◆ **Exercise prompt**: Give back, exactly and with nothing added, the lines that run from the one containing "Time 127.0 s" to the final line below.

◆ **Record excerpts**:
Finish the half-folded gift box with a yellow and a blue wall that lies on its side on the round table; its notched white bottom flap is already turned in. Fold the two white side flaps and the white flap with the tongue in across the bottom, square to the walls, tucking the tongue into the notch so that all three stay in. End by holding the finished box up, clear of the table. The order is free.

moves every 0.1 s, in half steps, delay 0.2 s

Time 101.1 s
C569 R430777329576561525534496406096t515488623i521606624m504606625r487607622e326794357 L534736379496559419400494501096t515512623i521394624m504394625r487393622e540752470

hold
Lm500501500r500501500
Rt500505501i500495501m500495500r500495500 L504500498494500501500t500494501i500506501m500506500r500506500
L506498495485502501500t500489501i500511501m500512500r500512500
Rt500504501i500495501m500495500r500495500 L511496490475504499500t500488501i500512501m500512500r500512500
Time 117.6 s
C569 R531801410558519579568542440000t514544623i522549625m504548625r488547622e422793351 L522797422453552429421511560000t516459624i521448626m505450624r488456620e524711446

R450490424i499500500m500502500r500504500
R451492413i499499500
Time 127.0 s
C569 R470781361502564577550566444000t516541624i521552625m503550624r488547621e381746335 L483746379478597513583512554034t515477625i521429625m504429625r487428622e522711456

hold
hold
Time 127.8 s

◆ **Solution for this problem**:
Time 127.0 s
C569 R470781361502564577550566444000t516541624i521552625m503550624r488547621e381746335 L483746379478597513583512554034t515477625i521429625m504429625r487428622e522711456

hold
hold
Time 127.8 s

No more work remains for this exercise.